I clearly perceived all the despair in that sadly. Ah! my dear, no man will ever be able to put so much meaning and passion into one single word. He had lowered his eyes, no longer daring to look at me.
“Monsieur de Talleyrand,” I said, “at whose château you spent the king’s years of exile, believes a Hénarez can only be either a disgraced Duke de Soria or a servant.”
He looked up, showing two dark, glowing embers, two eyes at once fiery and humiliated. He seemed to be in torment.
“My father was indeed a servant of the King of Spain,” he said.
Griffith was finding all this a very curious way of studying. With every question, every answer, we fell into worrisome silences.
“Are you a noble or a commoner, then?” I asked him.
“You know, mademoiselle, in Spain everyone is noble, even the beggars.”

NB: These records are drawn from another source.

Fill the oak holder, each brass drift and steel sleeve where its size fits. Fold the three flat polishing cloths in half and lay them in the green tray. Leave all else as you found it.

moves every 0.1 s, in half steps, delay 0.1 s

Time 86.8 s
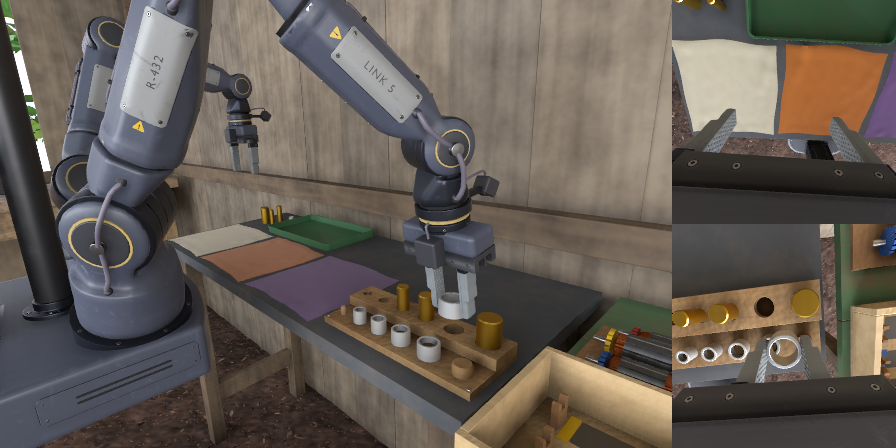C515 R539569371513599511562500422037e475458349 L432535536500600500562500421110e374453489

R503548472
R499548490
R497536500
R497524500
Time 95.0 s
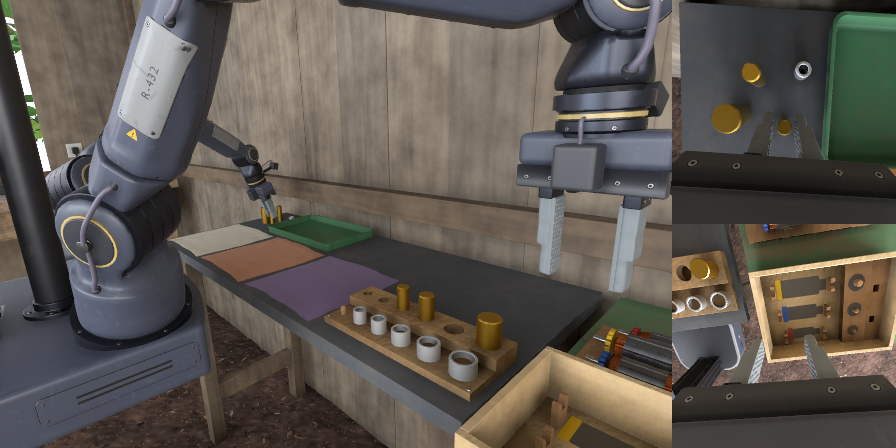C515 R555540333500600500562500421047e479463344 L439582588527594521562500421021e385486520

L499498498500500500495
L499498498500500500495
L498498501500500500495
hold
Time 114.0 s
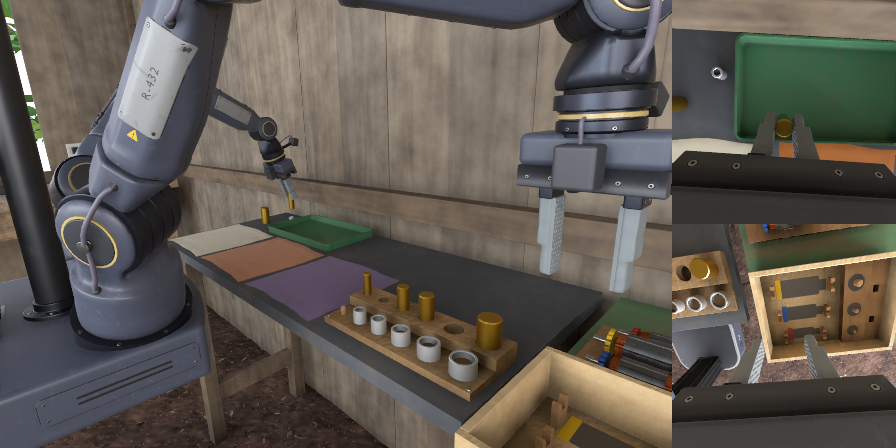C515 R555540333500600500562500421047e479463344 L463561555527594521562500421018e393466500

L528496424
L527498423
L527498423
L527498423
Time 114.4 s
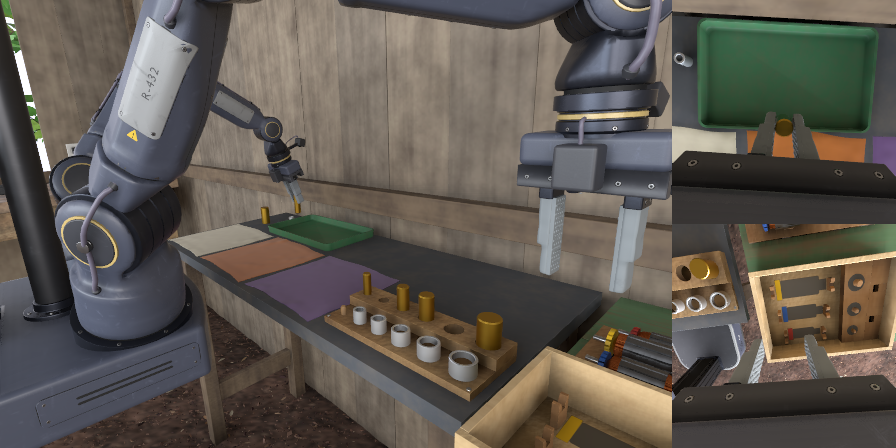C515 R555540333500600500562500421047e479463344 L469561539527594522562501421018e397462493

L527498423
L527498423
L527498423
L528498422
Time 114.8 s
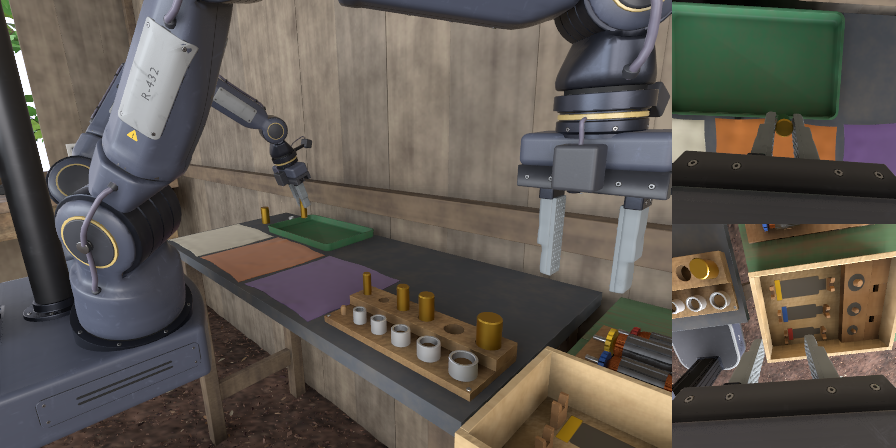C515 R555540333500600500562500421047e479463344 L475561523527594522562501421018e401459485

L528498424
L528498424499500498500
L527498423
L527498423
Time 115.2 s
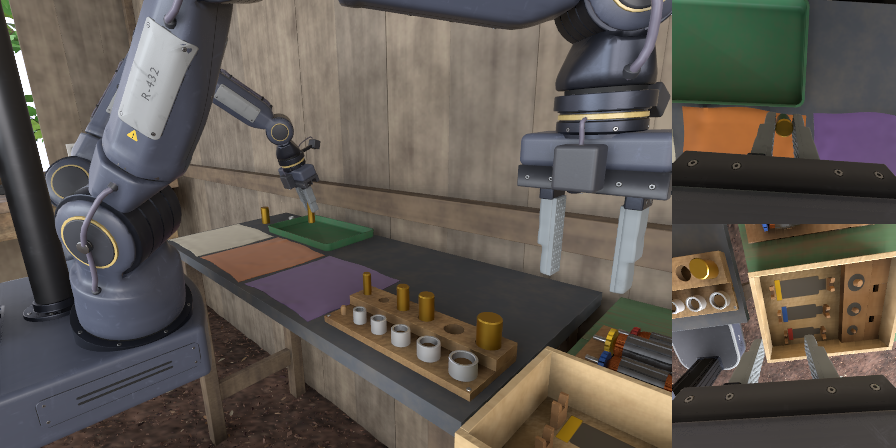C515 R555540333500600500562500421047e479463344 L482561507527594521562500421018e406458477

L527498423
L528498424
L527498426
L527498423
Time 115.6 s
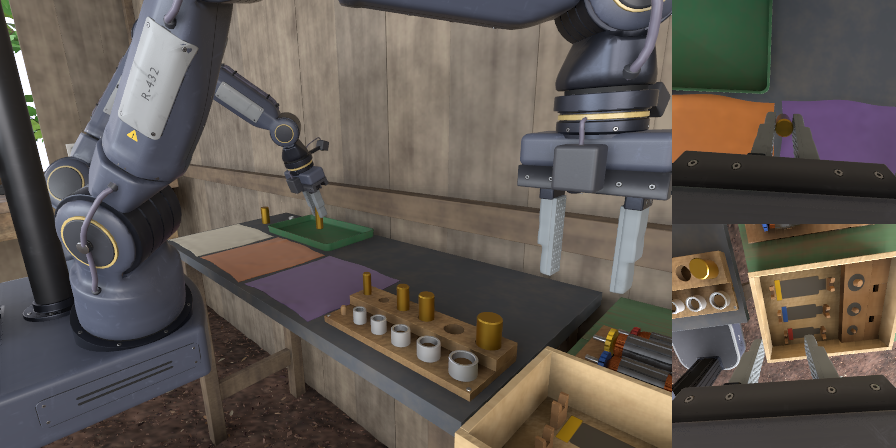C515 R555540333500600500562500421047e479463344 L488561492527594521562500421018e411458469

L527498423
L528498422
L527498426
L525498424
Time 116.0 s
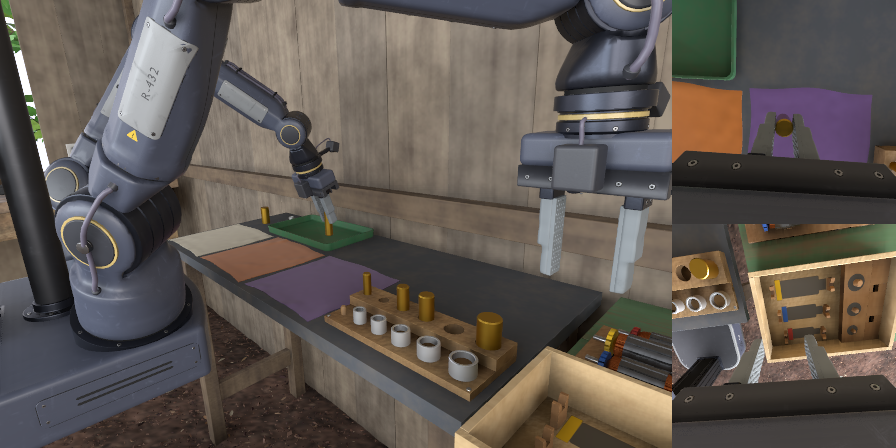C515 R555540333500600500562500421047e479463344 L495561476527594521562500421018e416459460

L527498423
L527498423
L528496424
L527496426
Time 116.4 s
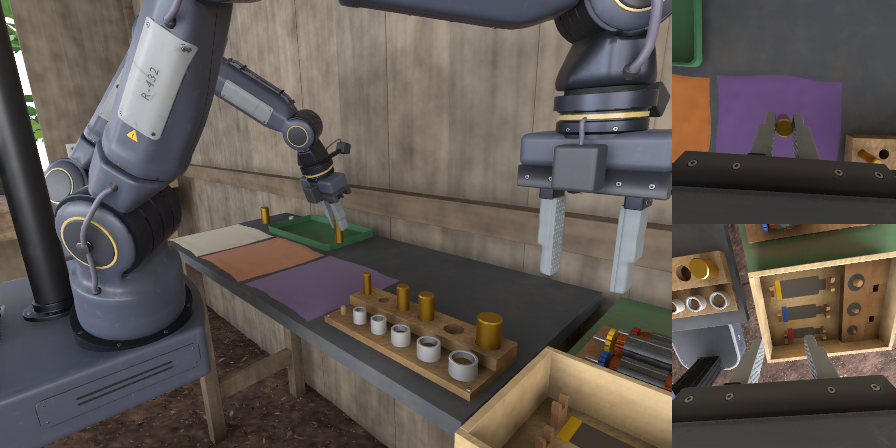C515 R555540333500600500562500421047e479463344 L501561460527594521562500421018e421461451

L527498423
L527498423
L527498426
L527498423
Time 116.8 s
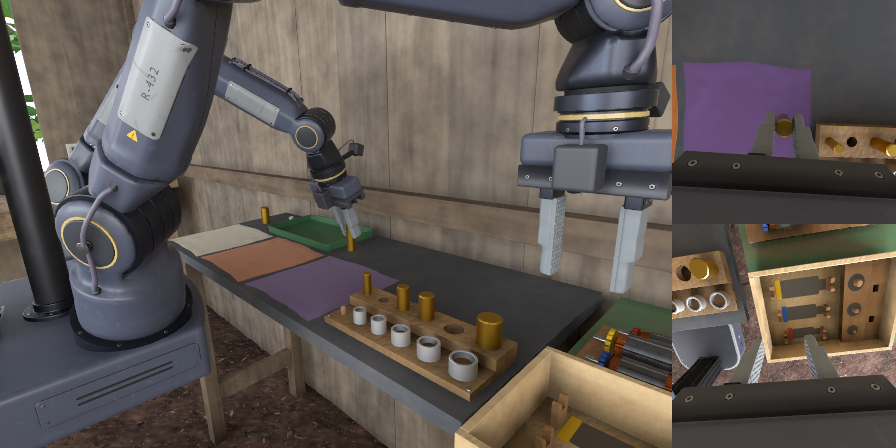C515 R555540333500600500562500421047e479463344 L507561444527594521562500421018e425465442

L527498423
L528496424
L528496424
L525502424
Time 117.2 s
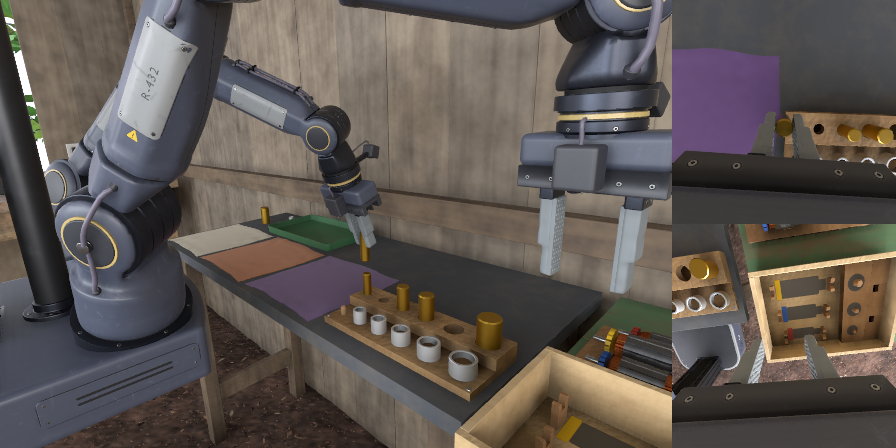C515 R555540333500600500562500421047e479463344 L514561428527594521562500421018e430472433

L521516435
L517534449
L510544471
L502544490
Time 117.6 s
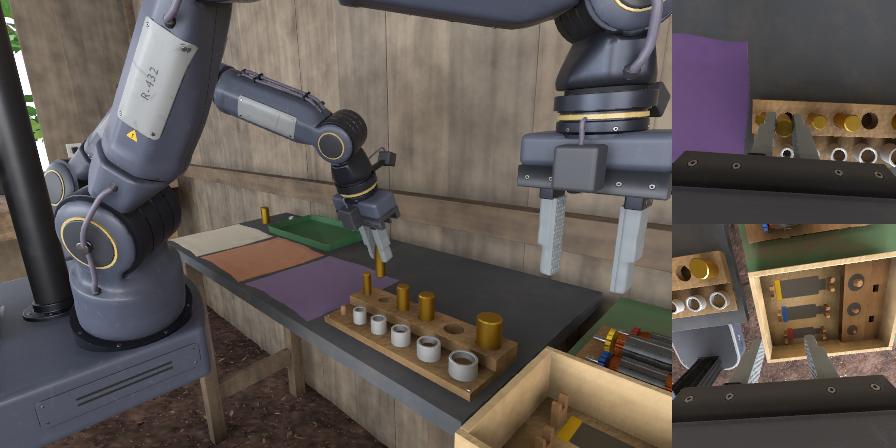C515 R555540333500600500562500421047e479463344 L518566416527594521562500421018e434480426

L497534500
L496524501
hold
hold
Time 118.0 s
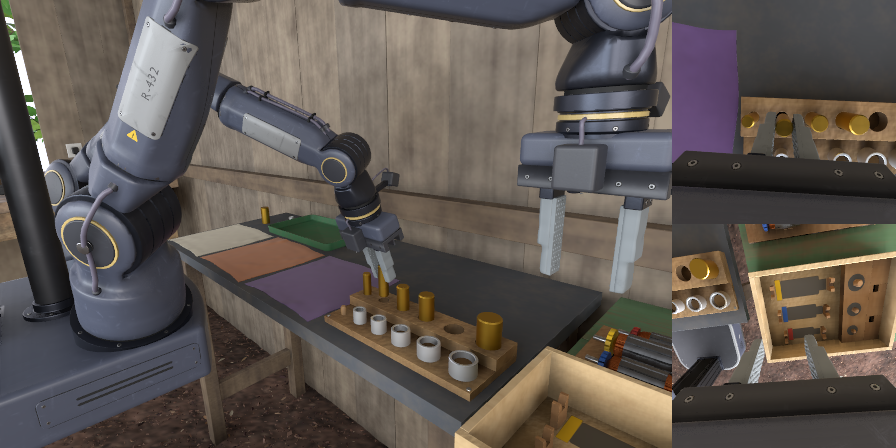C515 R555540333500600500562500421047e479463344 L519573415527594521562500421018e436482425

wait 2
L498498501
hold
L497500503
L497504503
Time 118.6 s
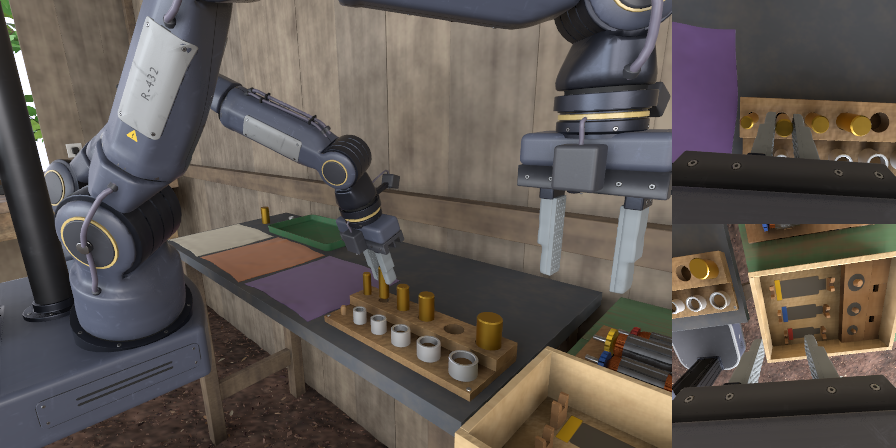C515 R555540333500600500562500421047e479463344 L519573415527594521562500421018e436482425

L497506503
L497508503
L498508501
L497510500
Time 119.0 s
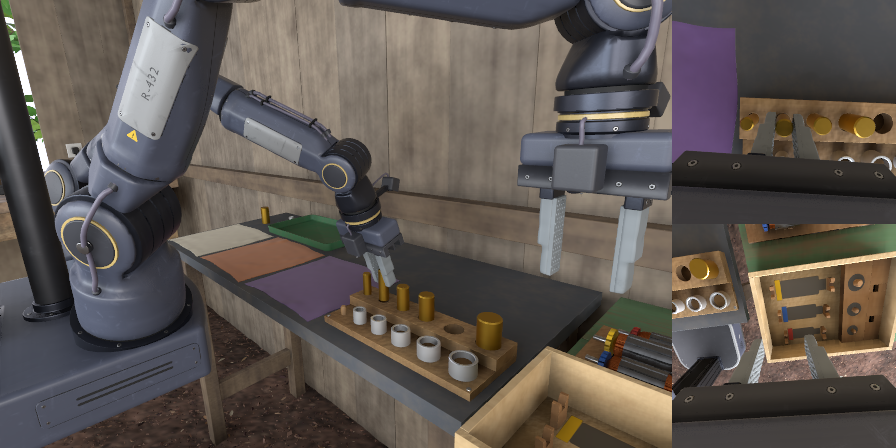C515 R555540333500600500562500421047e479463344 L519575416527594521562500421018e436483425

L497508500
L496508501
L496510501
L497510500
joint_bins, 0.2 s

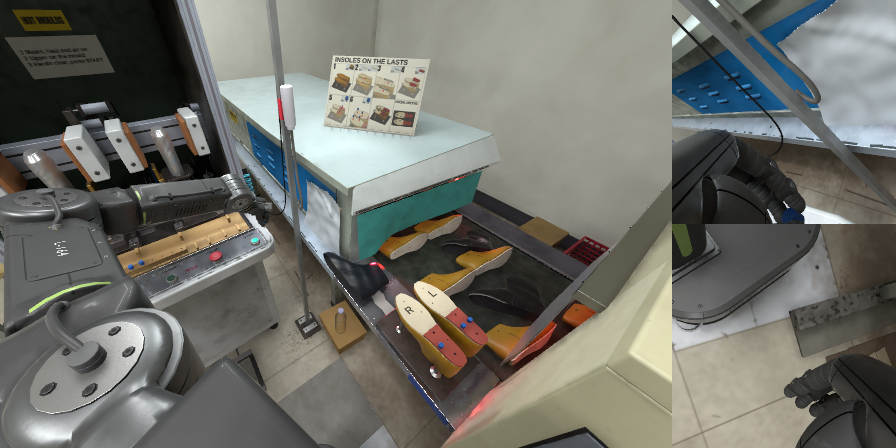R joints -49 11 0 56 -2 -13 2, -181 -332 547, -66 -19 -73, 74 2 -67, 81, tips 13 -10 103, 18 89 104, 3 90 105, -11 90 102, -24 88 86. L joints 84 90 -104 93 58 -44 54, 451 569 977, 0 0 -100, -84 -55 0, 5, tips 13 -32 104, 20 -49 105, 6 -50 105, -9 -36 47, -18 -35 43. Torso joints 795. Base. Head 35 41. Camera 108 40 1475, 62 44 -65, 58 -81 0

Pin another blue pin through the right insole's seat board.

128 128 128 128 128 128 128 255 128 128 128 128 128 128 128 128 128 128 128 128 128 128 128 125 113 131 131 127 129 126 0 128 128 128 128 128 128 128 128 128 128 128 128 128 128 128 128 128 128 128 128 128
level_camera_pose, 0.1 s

My patience had had more than its fill of these evasions. After the last lesson, I’d prepared one of those amusements that so tease the imagination: I wrote a letter describing the ideal man I would like to be loved by, telling myself I would give it to him as an exercise in translation. I have so far translated only from Spanish to French, never from French to Spanish; I observed as much, and asked Griffith to go and fetch the latest letter I had received from one of my
girlfriends. I told myself that the effect produced in him by this statement of purpose would show me what manner of blood he has in his veins. I took the page from Griffith with the words “I do hope I’ve copied this out properly,” for it was written in my own hand. I gave him the paper—the bait, if you prefer—and studied him as he read the following:
The man who will win me, my dear, must be brusque and haughty with other men, but gentle with women. His eagle-like stare will have the power to instantly silence anything resembling ridicule. He will have a pitying smile for those who want to make light of sacred things, especially those underlying the poetry of the heart, those without which life would be no more than a drab reality. I have only deep scorn for any man who would deprive us of the source of religious ideas, so rich in consolations. His beliefs must thus be as simple as a child’s, with the unshakable conviction of a thoughtful man who has carefully considered his own reasons for believing. His mind, inventive and original, will be free of artifice or ostentation: he can say nothing excessive or out of place, will no more bore others than be bored himself, for he will have a rich treasury in his soul. All his thoughts must be of a noble, elevated, chivalrous sort, with no trace of selfishness. His every act will reveal an absolute absence of calculation or self-interest. His faults will spring from the very breadth of his ideas, which will be above those of his fellows. In all things, I must find him ahead of his time. Full of the delicate attentions owed to the weak, he will be kindly with all women, but very slow to love: he will see that as a thing too serious to be trifled with. He may well, then, go his entire life and never truly know love, even as he displays all the qualities that can inspire profound passion. But should he one day find his ideal woman, she whom he has glimpsed in those dreams one dreams with eyes open, should he meet a creature who understands him, who fills up his soul and casts a ray of happiness over his entire life, who to his eyes shines like a star through the clouds of this dark, cold, glacial world, who lends a wholly new charm to his existence and sets once-mute strings vibrating inside him, I believe there is no need to say that he will recognize and appreciate his happiness, and so he will make her perfectly happy. Never, by word or glance, will he hurt the loving heart entrusted to his hands with the blind love of a child asleep in a mother’s arms, for were she to wake from that sweet dream, her heart and soul would be forever blighted: he would never set sail on that ocean without engaging his entire future.